Some background: some attributes we'd like to implement need to be able
to return values with the io_event at completion time. Many of the
examples I know of are more or less tracing - returning how long the IO
took, whether it was a cache hit or miss (bcache, perhaps page cache
when buffered AIO is supported), etc.
Additionally, you probably want to be able to return whether the
attribute was supported/handled at all (because of differing kernel
versions, or because it was driver specific) and we need attribute
returns to be able to sanely handle that.
So my opinion is that the only really sane way to implement attribute
return values is to pass them back to userspace via the ringbuffer,
along with the struct io_event.
(For those not intimately familiar with the AIO implementation, on
completion the generated io_event is copied into a ringbuffer which
happens to be mapped into userspace, even though normally userspace will
get the io_event with io_getevents(). This ringbuffer constrains the
design quite a bit, though).
Trouble is, we (probably, there is some debate) can't really just change
the existing ringbuffer format - there's a version field in the existing
ringbuffer, but userspace can't check that until after the ringbuffer is
setup and mapped into userspace. There's no existing mechanism for
userspace to specify flags or options or versioning when setting up the
io context.
So, to do this requires new syscalls, and more or less forking most of
the existing AIO implementation. Also, returning variable length entries
via the ringbuffer turns out to require redesigning a substantial
fraction of the existing AIO implementation - so we might as well fix
everything else that needs fixing at the same time.
Where I'm at now - I've got a new syscall interface that changes enough
to support extensible AIO attributes prototyped; it looks almost
complete but I haven't started testing yet. Enough is there to see how
it all fits together, though - IMO the important bits are how we deal
with different types of kioctxs (I think it works out fairly nicely).
Code is available at http://evilpiepirate.org/git/linux-bcache.git/ aio-new-abi
(Definitely broken, don't even think about trying to run it yet).
We plan on rolling this out at Google in the near term with the minimal
set of changes (because we've got stuff blocked on this), but there's
more changes I'd like to make before this (hopefully) goes upstream.
So, what changes?
* Currently, we strictly limit outstanding kiocbs so as to avoid
overflowing the ringbuffer; this means that the size of the
ringubffer we allocate is determined by the nr_events userspace
passes to io_setup().
This approach doesn't work when ringbuffer entries are variable
length - we can still use a ringbuffer (and I think we want to), but
we need to have an overflow mechanism for when it fills up.
This is actually one of the backwards compatibility issues;
currently, it is possible for userspace to reap io_events without
ever calling into the kernel.

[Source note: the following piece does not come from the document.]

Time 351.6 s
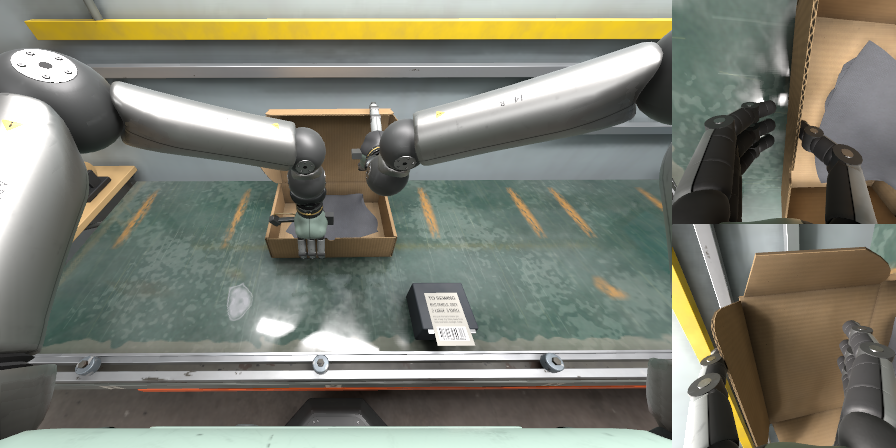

But if we've got an overflow mechanism,
that's no longer possible - userspace has to call io_getevents() when
the ringbuffer's empty, or it'll never see events that might've been
on the overflow list - that or we need to put a flag in the
ringbuffer header.
Adding the overflow mechanism is an overall reduction in complexity
though, we can toss out a bunch of code elsewhere and ringbuffer size
isn't so important anymore.
* With the way the head/tail pointers are defined in the current
ringbuffer implentation, we can't do lockless reaping without being
subject to ABA. I've fixed this in my prototype - the head/tail
values use the full range of 32 bit integers, we only mod them by the
ringbuffer size when calculating the current position.

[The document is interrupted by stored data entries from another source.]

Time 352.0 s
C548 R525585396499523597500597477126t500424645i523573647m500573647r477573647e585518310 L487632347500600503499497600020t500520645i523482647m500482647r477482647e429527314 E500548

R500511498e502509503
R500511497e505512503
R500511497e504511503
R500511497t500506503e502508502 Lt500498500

* The head/tail pointers, and also io_submit()/io_getevents() all work
in units of struct iocb/struct io_event. With attributes those
structs are now variable length, so it makes more sense to switch
all the units to bytes.
With these changes, the ringbuffer implementation is looking less and
less AIO specific. I've been wondering a bit whether it could be made
generic and merged with other ringbuffers (I'm not sure what else
there is offhand, besides tracing - tracing has substantially
different needs, but I'd be surprised if there aren't other similar
ringbuffers somewhere).
* The eventfd field should've never been added to struct iocb, imo -
it should've been added to the kioctx (You don't want to know when a
specific iocb is done, there isn't any way to check for that directly
- you want to know when there's events to reap). I'm fixing that.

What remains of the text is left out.